There are 27 million people held in slavery around the world.

Approximately 800,000 people are trafficked across national borders each year. That does not include the millions trafficked within their own countries. "Approximately 80 percent of transnational victims are women and girls and up to 50 percent are minors," states the report. "Human traffickers prey on the vulnerable. Their targets are often children and young women, and their ploys are creative and ruthless, designed to trick, coerce, and win the confidence of potential victims. Very often these ruses involve promises of a better life through employment, educational opportunities, or marriage."

"We're not talking about good or bad business practices or working conditions," former ambassador John Miller testifies in the film. "We're talking about slavery.
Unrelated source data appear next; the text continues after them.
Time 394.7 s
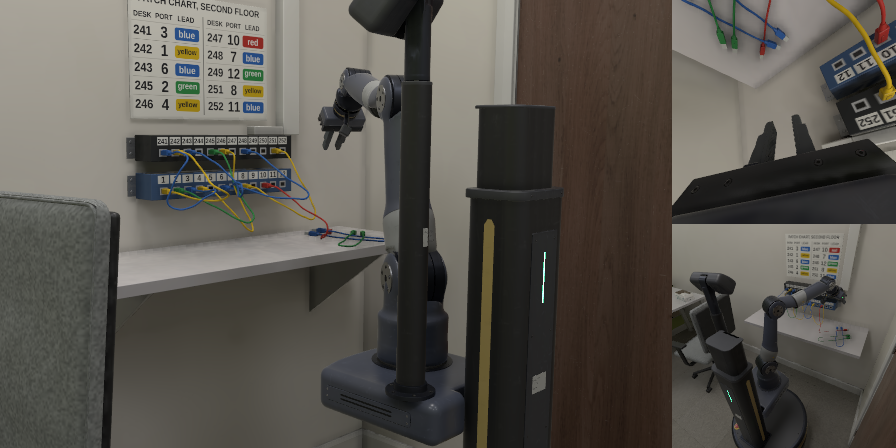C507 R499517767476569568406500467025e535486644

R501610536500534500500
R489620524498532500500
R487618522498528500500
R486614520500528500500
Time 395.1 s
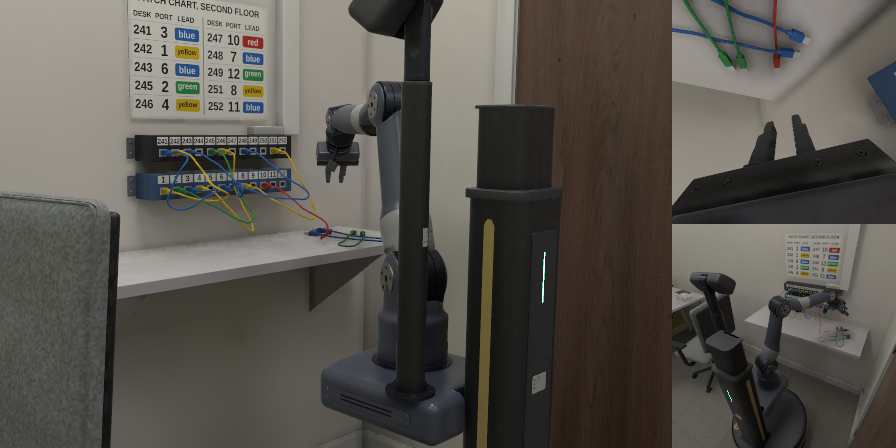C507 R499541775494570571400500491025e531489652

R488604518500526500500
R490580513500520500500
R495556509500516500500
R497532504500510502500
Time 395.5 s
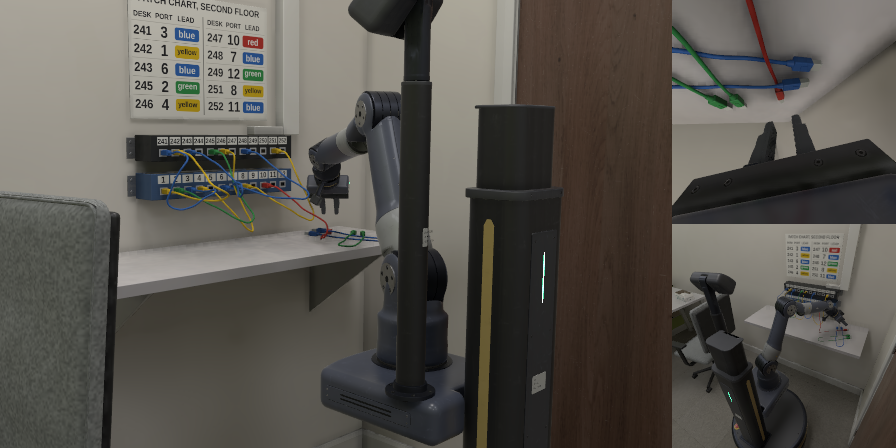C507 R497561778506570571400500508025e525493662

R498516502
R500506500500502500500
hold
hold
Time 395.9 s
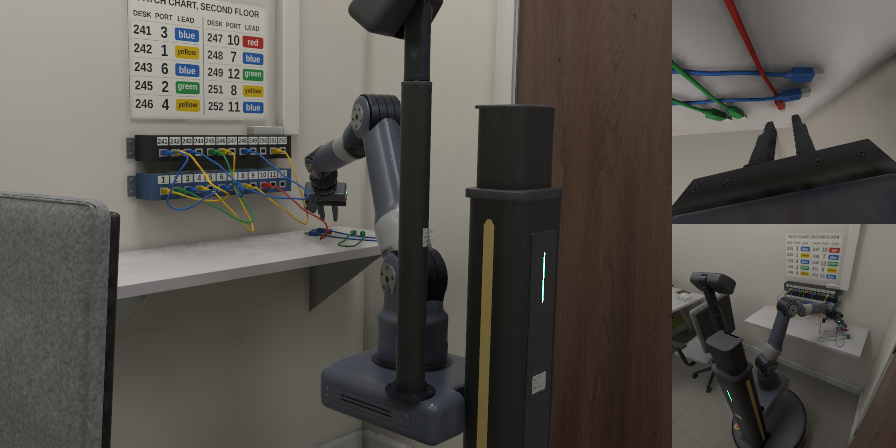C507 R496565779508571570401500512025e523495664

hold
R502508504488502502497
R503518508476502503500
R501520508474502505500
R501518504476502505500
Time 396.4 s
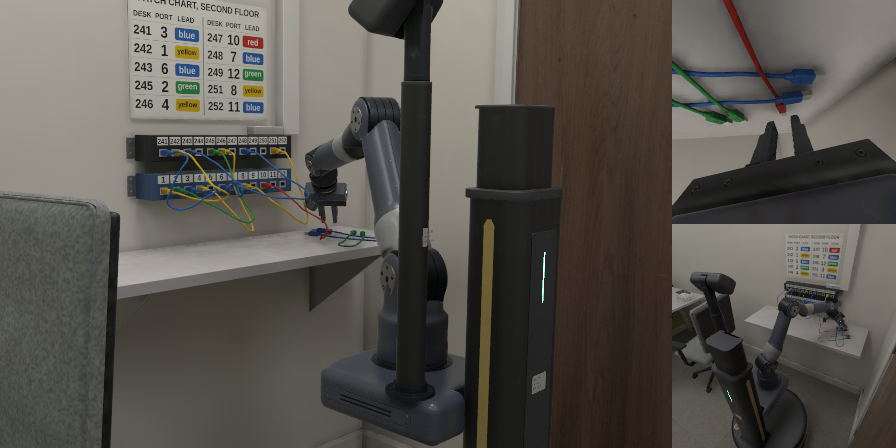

We're talking about the loss of freedom and the threats of force or the actual use of violence to deprive people of freedom."

As a United Nations Goodwill Ambassador against Trafficking and Slavery, British actress Julia Ormond visits places around the globe suspected of benefiting from slave labor and interviewing those who've been set free. "This is about people being held often at gunpoint, being chained, being electrocuted, being drugged, being thrown out of windows, having their families threatened that they'll kill them," she says in the film.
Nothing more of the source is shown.